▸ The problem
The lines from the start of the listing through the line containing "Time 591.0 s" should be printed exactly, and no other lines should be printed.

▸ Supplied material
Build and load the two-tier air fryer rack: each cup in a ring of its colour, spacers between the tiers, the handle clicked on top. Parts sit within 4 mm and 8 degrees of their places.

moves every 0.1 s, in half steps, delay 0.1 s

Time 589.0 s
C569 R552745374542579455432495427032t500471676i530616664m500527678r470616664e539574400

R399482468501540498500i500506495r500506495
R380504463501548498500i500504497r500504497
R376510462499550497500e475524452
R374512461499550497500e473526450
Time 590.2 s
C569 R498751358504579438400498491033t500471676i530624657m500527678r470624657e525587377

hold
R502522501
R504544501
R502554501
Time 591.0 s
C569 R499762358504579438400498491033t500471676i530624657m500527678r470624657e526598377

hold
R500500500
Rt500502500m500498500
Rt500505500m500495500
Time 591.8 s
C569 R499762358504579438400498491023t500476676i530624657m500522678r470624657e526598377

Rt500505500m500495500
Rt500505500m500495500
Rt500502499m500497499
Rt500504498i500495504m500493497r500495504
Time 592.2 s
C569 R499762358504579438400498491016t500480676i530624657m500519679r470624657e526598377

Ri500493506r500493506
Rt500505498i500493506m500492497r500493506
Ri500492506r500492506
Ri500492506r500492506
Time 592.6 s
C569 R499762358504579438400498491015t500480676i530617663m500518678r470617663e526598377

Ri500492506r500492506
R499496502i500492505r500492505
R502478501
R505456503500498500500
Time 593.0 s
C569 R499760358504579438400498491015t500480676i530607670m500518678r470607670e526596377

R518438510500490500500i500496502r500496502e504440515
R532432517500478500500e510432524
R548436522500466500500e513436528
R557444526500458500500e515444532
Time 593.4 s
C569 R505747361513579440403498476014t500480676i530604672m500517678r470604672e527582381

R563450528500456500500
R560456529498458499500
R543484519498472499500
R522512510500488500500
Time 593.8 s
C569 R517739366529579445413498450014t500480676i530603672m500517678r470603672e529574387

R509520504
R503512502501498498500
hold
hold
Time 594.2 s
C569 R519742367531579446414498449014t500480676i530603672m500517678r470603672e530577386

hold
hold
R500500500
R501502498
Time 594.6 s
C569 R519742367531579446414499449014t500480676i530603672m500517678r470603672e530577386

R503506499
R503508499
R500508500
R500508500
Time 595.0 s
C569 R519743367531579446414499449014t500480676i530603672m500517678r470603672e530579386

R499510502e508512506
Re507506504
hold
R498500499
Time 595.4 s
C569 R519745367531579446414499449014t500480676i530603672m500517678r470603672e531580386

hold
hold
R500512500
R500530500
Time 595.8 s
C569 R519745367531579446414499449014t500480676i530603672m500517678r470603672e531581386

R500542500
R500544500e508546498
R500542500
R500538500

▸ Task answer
Build and load the two-tier air fryer rack: each cup in a ring of its colour, spacers between the tiers, the handle clicked on top. Parts sit within 4 mm and 8 degrees of their places.

moves every 0.1 s, in half steps, delay 0.1 s

Time 589.0 s
C569 R552745374542579455432495427032t500471676i530616664m500527678r470616664e539574400

R399482468501540498500i500506495r500506495
R380504463501548498500i500504497r500504497
R376510462499550497500e475524452
R374512461499550497500e473526450
Time 590.2 s
C569 R498751358504579438400498491033t500471676i530624657m500527678r470624657e525587377

hold
R502522501
R504544501
R502554501
Time 591.0 s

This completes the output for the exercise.